During the visit, Pearl feels the void when she realizes that she cannot communicate with her son at the ICU. This restriction is marked by anguish and sadness in realizing the limits that are imposed by the use of wires and devices.

I went there the other day. Then, he was moving his foot. He moved his hand when he opened his eyes. I ended up saying: Oh! Doctor! My son has pulled through, he is moving. He said: No, sedation is low. I'll make it higher. But on this day the body was shaking. I stayed [...]; I didn't stay because I couldn't make it (Pearl).

For Pearl, verifying her relative's gravity was one of the most difficult moments in life.
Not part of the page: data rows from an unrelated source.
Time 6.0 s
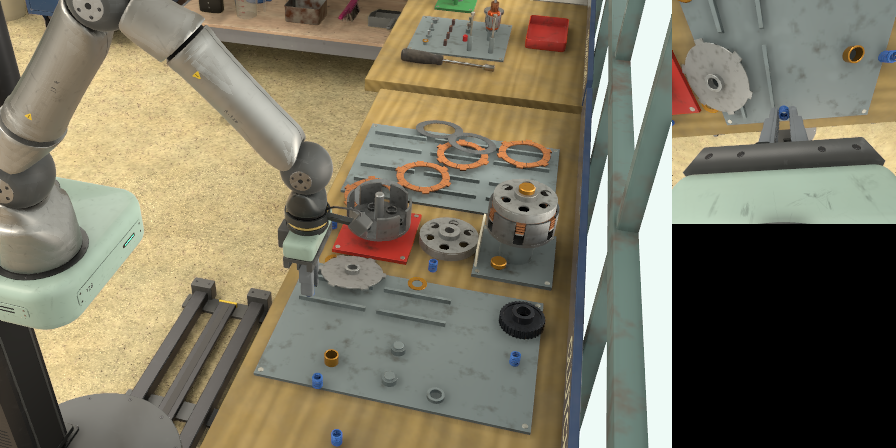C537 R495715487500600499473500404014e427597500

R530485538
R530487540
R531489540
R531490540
The hope of finding a significant sign of improvement and the loss of hope were shattered after the no uttered by the doctor. She argues that during the visit, seeing him in that condition and hearing the doctor's answer caused her to feel anguish, frustration and sadness. It should be pointed out that suffering is somehow part of life, just like destiny and death. Affliction and death are part of existence as a whole(10).
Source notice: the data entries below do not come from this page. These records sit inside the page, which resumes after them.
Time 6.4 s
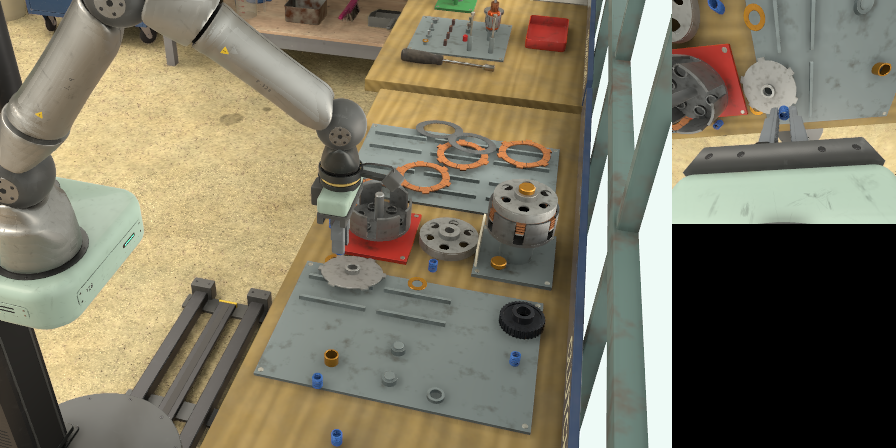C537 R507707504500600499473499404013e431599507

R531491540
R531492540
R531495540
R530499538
The void also occupies a non-dimensioned condition before the possibility of death.

I'm in a void, a large void inside me as though I had a maze here [ ]. I'm lost deep inside of my feelings, of my heart. And I can't find the way out because he was my way, he was my life [ ]. I don't know what I am now [...] (cries) (Amethyst).

For Amethyst, it is a difficult situation to enter the ICU and see her relative suffering. When present, she realizes the lack of reactions by the relative due to sedation or coma. With this concrete situation, she feels the void left by the absence of meaning for life, causing a feeling of solitude and loss of identity.

The concrete situation experienced by Pearl reveals the existential void caused by the anguish after seeing her relative at the ICU. For Amethyst, the void is unveiled when the abyss between them is considered, with the loss of the meaning of life.

The suffering: unveiling the relatives' gravity and the unconscious God

Suffering makes the unconscious God emerge in the critical patient's relative at the moment in which all the medical healing possibilities are gone.

I wait every day for a miracle [...] because only God heals [...]. But healing happens through medicine and God. I saw when he had it for the second time. I thought that, God willing, He'll cure him (Pearl)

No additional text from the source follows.